Hm, I think the trick here is that Z/6Z (assuming I understand your terminology... I think I would call this [tex]Z_6[/tex]) is not a finite field. The only finite fields of this type are of order p, where p is a prime number. When p is prime the multiplicative group will always be closed under multiplication.

If you think about it, it would not make sense anyway for [tex]Z_6[/tex] to be a field. For example, if [tex]Z_6[/tex] is a field, then 2 would have to have a multiplicative inverse [tex]2^{-1}[/tex]. But what do we get when we multiply [tex]2^{-1}[/tex], whatever it is, by 0? We get... 0, not 3 as we should. I think there are other violations of the field axioms as well. [tex]Z_6[/tex] is only an additive group.
 
so as you observe, it must be a theorem that in a field, F-{0} is closed for *. i recall that as one of the first lemmas proved in abstract algebra. i believe it uses the fact that every non zero element has an inverse, and the definition of a unit for multiplication, plus the distributive property of multiplication. ohh, and the fact that 0 and 1 are different elements.
 
Thanks for all your answers; that the order of a finite field has to have some restrictions (being a prime is one) makes now more sense.

I suppose the only think needed to show the closure of F\{0} under * is that, given two elements a,b of F, both non-zero, a*b cannot be zero.
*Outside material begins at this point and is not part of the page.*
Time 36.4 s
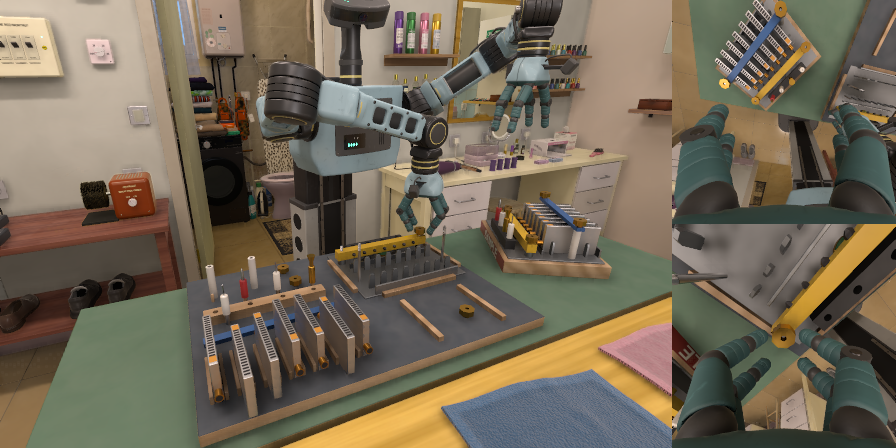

If a*b=0, since b is non-zero and therefore has an inverse b', then multiplying by b', a*b*b' = 0, and a=0, which contradicts the initial statement.
 
Dodo said:
Thanks for all your answers; that the order of a finite field has to have some restrictions (being a prime is one) makes now more sense.
I want to point out that the order of a finite field can be a power of a prime. However, Z/nZ is a field iff n is a prime. If p is a prime divisor of n but n/p isn't 1, then p*(n/p)=0 (mod n), i.e. Z/nZ admits a zero divisor. So Z/nZ can be a field only if n is a prime. The converse follows from the fact that nZ is a maximal ideal in Z when n is a prime (it's trivially a prime ideal and hence a maximal ideal because Z is a PID).
 
It is a curious asymmetry; then there cannot be any isomorphism from a finite field F of order 9 to Z/9Z; if a is an element of F such that f(a)=3, a*a would be the 0 element of F. I'll try to look up examples of such finite field.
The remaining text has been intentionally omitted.